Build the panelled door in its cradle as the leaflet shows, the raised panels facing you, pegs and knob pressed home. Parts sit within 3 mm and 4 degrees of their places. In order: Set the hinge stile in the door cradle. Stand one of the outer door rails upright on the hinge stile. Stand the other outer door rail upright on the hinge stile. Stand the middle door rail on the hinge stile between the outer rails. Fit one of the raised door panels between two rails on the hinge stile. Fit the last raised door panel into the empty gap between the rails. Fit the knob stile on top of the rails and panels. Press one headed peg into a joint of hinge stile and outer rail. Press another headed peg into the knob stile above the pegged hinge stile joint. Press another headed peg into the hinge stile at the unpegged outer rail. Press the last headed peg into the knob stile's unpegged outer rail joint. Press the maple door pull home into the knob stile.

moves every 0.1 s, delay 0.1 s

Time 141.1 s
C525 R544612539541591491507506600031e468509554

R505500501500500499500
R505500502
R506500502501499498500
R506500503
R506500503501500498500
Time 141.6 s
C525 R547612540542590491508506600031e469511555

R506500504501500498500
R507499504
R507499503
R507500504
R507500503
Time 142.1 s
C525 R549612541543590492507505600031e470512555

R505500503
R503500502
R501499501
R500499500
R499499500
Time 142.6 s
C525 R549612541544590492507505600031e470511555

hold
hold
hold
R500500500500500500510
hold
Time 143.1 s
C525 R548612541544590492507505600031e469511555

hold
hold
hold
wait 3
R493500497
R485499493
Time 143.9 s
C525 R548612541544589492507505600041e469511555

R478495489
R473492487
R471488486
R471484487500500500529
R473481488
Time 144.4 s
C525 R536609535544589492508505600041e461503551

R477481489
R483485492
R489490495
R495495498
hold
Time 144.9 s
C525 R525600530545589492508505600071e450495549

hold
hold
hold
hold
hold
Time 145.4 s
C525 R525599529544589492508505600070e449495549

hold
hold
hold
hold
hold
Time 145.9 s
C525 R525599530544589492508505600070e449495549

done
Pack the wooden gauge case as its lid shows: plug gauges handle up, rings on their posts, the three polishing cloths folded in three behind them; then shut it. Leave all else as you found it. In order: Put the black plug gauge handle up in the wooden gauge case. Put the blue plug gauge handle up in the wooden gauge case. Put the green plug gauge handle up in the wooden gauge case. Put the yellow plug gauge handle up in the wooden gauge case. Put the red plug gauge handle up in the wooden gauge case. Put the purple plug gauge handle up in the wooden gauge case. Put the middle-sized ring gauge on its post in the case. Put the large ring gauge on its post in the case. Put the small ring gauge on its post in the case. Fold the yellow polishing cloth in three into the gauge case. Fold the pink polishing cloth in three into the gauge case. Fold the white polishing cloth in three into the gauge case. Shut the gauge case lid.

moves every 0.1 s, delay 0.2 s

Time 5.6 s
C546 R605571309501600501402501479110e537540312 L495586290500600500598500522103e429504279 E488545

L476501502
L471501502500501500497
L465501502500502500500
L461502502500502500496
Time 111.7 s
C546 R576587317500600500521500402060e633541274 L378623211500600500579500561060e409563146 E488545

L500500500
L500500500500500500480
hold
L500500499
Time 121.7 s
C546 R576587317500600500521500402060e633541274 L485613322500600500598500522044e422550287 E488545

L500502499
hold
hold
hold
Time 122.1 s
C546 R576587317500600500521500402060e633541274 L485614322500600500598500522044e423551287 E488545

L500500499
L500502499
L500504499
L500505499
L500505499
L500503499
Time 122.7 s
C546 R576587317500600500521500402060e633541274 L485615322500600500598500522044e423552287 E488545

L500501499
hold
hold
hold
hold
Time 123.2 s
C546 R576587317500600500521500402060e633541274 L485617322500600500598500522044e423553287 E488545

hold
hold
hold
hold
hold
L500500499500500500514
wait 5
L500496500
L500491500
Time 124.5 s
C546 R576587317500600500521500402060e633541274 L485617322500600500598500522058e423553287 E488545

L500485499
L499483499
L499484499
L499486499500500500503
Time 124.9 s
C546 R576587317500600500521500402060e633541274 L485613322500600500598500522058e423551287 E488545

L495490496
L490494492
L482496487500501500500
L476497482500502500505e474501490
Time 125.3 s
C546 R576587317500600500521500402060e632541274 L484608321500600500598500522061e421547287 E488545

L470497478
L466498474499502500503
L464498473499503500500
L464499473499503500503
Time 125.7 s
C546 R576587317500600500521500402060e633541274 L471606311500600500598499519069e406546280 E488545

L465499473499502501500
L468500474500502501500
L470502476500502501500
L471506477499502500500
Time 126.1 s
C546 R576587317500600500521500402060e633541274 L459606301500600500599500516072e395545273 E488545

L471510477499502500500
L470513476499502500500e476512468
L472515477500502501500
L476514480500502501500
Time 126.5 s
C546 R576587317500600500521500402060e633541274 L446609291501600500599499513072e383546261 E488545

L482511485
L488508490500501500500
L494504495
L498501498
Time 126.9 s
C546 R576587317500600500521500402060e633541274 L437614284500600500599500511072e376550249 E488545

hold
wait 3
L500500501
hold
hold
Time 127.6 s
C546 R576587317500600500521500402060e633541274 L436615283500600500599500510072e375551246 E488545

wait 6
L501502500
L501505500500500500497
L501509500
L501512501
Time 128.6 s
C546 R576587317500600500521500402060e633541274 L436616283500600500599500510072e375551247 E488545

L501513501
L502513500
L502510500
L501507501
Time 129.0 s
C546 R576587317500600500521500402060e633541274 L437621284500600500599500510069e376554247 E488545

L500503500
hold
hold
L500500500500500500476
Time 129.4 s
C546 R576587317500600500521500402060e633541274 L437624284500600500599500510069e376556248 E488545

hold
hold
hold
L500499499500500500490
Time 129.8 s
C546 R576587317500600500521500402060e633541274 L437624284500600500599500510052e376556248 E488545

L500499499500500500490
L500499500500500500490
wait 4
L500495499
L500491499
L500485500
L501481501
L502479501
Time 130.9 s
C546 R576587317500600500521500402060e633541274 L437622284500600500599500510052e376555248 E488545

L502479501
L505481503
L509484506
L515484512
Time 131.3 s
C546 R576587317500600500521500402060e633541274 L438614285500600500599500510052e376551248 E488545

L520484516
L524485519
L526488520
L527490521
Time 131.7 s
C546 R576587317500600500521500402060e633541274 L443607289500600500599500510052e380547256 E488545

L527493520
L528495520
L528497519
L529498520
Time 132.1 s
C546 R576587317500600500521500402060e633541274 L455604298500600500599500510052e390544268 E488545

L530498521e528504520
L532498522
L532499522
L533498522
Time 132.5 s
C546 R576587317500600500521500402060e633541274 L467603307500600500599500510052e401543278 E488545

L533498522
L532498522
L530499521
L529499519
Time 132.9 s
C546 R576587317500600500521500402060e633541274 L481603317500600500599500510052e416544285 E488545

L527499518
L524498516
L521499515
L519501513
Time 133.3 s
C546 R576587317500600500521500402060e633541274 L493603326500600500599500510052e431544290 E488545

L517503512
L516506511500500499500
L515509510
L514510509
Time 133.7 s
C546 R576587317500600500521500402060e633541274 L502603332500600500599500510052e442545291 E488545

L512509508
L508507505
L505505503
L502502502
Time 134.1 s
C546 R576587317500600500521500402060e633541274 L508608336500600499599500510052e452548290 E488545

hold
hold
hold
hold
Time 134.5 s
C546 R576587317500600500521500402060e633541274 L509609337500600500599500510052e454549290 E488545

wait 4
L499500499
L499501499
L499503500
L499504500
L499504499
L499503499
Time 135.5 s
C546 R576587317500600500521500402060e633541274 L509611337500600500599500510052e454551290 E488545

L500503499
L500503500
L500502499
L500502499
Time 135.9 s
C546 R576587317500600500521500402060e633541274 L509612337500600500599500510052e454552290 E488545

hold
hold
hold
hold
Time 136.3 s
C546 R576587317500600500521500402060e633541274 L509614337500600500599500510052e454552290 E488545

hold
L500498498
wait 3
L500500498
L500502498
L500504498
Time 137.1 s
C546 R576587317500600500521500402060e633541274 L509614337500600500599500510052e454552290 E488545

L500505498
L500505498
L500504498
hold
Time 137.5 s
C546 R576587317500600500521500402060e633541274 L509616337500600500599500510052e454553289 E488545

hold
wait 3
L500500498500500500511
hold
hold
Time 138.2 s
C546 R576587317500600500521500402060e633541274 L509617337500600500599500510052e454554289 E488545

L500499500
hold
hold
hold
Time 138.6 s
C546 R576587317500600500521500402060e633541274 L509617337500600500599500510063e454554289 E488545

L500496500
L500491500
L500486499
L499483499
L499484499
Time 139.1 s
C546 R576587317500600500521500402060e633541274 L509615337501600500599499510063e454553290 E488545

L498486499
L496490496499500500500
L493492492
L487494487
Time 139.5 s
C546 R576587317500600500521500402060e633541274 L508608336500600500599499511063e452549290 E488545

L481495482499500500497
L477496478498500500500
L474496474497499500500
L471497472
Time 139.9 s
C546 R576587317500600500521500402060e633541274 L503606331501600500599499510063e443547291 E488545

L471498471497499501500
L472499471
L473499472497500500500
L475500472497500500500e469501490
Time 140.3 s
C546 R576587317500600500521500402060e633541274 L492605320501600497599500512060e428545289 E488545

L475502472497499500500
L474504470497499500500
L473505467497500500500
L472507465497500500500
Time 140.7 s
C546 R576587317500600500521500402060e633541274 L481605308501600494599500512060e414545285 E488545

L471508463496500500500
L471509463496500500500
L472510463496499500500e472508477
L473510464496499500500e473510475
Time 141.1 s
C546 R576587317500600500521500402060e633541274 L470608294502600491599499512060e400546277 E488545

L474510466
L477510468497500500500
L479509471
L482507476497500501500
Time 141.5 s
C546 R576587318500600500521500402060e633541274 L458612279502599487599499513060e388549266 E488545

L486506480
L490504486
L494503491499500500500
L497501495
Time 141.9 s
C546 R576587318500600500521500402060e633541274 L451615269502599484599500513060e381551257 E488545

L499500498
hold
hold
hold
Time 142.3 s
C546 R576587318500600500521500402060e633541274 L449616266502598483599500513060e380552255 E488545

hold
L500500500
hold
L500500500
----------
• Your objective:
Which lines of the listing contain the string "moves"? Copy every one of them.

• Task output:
moves every 0.1 s, delay 0.1 s
moves every 0.1 s, delay 0.2 s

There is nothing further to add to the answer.